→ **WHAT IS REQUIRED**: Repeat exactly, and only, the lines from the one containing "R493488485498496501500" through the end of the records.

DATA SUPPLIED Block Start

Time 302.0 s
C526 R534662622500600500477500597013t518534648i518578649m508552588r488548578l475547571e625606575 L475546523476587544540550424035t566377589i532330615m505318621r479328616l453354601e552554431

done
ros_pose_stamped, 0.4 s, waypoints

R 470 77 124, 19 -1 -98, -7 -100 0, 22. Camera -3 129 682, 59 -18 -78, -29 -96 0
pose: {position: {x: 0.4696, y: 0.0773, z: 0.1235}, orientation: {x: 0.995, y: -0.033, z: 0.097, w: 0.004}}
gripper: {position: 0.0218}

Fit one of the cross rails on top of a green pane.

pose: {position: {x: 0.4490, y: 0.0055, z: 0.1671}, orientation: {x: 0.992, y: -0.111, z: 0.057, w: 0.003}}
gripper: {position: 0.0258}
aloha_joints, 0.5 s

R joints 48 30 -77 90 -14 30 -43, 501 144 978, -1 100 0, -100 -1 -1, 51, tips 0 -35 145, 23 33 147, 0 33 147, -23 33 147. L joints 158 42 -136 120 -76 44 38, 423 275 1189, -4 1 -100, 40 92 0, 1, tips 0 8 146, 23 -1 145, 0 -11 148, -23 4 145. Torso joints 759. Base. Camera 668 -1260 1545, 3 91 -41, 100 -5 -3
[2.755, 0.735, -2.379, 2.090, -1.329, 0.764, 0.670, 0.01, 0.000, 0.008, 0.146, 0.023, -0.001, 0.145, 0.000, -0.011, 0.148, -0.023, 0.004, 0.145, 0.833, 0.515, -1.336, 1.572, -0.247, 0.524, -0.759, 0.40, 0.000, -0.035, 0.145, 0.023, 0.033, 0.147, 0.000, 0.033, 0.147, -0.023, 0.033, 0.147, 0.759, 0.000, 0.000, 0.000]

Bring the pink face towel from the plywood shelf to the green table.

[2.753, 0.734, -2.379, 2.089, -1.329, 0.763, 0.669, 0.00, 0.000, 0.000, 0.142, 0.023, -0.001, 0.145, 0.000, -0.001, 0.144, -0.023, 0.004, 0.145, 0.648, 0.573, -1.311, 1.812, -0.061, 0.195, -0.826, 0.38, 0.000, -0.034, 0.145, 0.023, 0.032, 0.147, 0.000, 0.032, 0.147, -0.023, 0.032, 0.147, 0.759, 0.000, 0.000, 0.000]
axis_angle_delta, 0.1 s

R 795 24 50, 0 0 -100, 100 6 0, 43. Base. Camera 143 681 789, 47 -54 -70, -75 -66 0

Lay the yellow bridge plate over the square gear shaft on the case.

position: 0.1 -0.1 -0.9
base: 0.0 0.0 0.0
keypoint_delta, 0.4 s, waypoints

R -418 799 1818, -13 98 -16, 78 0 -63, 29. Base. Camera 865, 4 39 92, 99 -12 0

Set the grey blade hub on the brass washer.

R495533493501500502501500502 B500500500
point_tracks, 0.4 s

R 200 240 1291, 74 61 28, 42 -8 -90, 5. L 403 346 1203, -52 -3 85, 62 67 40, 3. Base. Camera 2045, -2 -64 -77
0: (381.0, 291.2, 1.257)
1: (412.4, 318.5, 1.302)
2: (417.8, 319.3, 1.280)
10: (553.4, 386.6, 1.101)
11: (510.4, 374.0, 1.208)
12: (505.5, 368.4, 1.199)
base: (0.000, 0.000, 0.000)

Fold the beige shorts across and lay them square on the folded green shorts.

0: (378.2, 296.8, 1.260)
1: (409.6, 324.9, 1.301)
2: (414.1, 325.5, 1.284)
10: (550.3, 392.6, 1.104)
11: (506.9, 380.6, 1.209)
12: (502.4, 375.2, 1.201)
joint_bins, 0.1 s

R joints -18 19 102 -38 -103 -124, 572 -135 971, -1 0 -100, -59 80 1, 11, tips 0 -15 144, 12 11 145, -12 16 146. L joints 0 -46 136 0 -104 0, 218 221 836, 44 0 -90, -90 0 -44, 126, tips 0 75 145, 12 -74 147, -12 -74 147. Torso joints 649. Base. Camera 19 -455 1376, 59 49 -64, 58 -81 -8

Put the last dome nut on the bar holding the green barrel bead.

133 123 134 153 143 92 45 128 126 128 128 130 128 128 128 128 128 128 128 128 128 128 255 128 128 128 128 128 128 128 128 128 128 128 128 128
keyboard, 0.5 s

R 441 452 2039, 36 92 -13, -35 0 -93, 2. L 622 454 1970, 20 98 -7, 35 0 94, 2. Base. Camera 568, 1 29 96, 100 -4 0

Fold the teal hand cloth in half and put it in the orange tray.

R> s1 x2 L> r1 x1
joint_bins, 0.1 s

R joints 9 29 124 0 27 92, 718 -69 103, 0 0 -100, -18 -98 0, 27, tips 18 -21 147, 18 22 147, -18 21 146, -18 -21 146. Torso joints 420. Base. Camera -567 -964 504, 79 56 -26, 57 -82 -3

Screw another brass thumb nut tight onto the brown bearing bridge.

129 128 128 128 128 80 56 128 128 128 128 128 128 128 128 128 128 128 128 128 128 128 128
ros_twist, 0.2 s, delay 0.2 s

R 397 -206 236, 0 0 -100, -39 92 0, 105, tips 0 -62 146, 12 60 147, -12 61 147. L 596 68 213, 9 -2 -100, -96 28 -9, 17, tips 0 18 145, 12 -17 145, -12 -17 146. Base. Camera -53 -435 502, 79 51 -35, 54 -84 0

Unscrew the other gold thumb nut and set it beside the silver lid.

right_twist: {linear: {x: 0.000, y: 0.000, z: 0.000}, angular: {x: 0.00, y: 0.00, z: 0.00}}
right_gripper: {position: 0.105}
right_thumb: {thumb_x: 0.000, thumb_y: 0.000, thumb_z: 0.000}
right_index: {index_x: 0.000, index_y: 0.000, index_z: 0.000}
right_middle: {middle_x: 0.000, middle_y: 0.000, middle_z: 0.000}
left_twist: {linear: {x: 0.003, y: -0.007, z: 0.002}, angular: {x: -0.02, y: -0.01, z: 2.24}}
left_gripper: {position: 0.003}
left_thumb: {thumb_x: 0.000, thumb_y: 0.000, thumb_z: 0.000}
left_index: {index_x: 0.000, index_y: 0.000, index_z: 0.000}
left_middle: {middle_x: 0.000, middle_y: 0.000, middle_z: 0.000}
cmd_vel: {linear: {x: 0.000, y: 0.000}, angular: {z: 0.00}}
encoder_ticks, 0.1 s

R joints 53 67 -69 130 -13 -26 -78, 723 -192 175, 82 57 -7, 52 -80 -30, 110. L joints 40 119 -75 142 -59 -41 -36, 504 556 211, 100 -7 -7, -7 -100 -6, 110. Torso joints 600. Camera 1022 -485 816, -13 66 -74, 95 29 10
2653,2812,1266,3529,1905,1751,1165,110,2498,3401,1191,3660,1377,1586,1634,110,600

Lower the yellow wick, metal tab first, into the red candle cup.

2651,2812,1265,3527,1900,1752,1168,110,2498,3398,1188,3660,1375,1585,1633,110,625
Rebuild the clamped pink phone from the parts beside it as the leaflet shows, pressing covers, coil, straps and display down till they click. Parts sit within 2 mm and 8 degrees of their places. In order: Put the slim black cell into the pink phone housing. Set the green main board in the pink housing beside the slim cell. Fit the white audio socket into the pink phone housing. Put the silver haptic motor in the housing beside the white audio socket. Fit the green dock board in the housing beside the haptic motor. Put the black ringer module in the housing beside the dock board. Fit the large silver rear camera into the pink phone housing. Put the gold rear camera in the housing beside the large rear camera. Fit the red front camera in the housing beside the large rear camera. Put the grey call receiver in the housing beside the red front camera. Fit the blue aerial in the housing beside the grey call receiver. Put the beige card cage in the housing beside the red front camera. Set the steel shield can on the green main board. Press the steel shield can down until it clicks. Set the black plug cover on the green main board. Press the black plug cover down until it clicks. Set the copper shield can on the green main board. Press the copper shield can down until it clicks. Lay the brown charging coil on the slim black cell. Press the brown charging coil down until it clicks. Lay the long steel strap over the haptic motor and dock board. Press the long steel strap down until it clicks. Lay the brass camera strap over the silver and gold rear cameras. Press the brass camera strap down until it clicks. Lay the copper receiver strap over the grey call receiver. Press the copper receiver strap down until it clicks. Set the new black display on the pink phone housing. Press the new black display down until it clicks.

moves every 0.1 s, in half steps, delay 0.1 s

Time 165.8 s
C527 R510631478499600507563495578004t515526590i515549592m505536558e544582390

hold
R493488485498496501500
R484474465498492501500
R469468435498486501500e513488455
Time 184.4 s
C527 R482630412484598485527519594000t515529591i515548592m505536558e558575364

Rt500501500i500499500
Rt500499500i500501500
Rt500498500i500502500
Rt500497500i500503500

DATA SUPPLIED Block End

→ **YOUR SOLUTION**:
R493488485498496501500
R484474465498492501500
R469468435498486501500e513488455
Time 184.4 s
C527 R482630412484598485527519594000t515529591i515548592m505536558e558575364

Rt500501500i500499500
Rt500499500i500501500
Rt500498500i500502500
Rt500497500i500503500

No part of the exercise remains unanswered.